Bab 174
Kalau dipikir-pikir, Caitel sepertinya sangat tidak nyaman.
Apakah itu cemburu? Oh ayolah. Bagaimana ayah saya bisa melakukan hal seperti itu? Baik?
“Assisi.”
Selagi aku memikirkan betapa kesalnya dia, suara Caitel terdengar rendah.
Ada apa, Ayah?
Awalnya, nada suaranya agak rendah, tapi sekarang, suaranya terdengar sangat rendah menakutkan. Saya pikir saya melakukan sesuatu yang salah. Seperti saya, Assisi bergidik dan gemetar.
Aku memelototi ayahku saat mengamatinya. Hei, kenapa dia menganiaya Assisi ku !?
“Tanyakan kepada sekretaris jenderal tentang jadwal kunjungan ini. Aku mendengarnya, tapi sepertinya aku lupa. ”
“Ya, Yang Mulia…”
Hah? Mengapa itu terdengar agak aneh?
Saya menyela mereka sebelum Assisi menghilang dengan mengatakan, “ya, Yang Mulia.”
“Hei, Papa, itu pekerjaan yang harus kamu berikan kepada pelayanmu. Bukan Assisi. Apakah saya benar, Kanselir? ”

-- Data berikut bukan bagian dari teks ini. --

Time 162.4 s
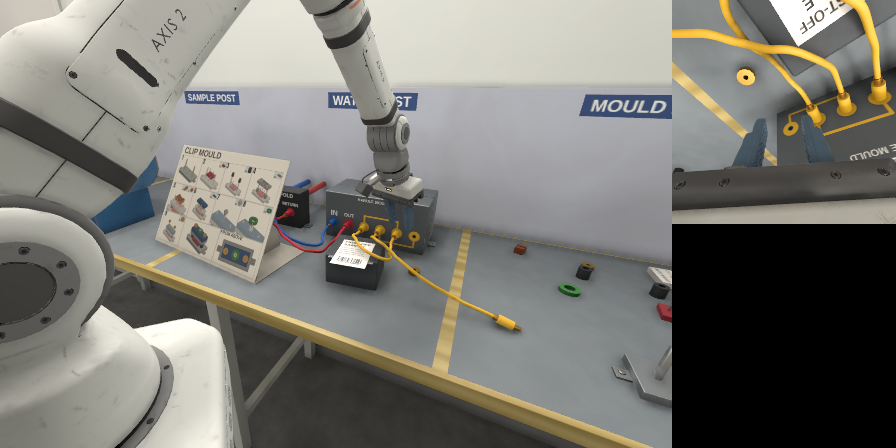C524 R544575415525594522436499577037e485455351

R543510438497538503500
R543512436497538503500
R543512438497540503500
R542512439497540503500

Saat melihat mataku, Ferdel terbuka menjadi bentuk lingkaran lebar seolah dia terkejut saat minum teh. Ayolah. Anda hanya harus setuju dengan saya. Segera!
Saat saya membuka mata saya dengan tajam, Ferdel mengangguk dengan tatapan bingung.
“Oh, ya? Oh ya, benar. Tentu saja, Anda memiliki seorang pembantu untuk melakukannya. ”
Lihat, apa yang saya lakukan adalah hal yang dibenarkan, bukan? Dengan senyum kemenangan, aku mengarahkan pandanganku ke pelayan yang berdiri di sampingku.
“Ayo, kamu mendengar kami.”
Ya, Putri.
Tatapan Caitel sekarang tampak seperti duri yang menusuk. Dengan cemberut, dia bahkan tidak menyentuh buah itu dan langsung menatapku dengan aura pembunuh. Saya tersenyum seolah-olah saya tidak tahu apa-apa.
Hehe, saya tidak tahu apa-apa!
Apa masalahnya? Ini adalah cara konvensional yang terjadi dalam peradaban manusia.
Ferdel kemudian cekikikan di sampingnya. Suara dia sekarat karena menahan tawa terlalu menggembirakan. Tentu saja, sebentar lagi ayahku akan memukulnya.
“Aduh!”
Pasti sakit.
Suara kepalan tangan yang mengenai kepala Ferdel begitu menonjol hingga aku bahkan bisa merasakan rasa sakit yang pasti dia rasakan di kepalaku. Ferdel pasti juga merasa sedih, karena dia memiliki air mata di matanya. Aku tahu. Siapa yang berani melakukan itu di depan raja?
“Hei, itu menyakitkan!”
Meski Ferdel sangat ingin protes, Caitell tetap diam.
Dia hanya mengabaikan mereka karena memukulnya membuatnya merasa lebih baik, dan asyik minum teh dan hanya memfokuskan perhatiannya pada teh yang dia minum. Ferdel mengomel seolah-olah ada api di kepalanya saat melihat ini.
Oh, bajingan malang ini, aku benar-benar bersimpati padanya. Saya tahu dia bisa melakukannya!
“Hidupku sangat menyedihkan.”
Ya, tidak akan berbohong, hidupnya benar-benar menyebalkan.
Aku menepuk bahunya dengan tatapan penuh pengertian, dan Ferdel menatap bintang-bintang, yang berkilauan di mataku. Oh, salahku. ‘Hei, aku tidak terlalu keberatan dengan seluruh sandiwara ini, tetapi bisakah kamu menyingkirkan mata yang berbinar?’ Meski aku melangkah mundur dan berdiri di samping Assisi, mata Ferdel masih berkilau karena kegilaan. Itu sangat menakutkan.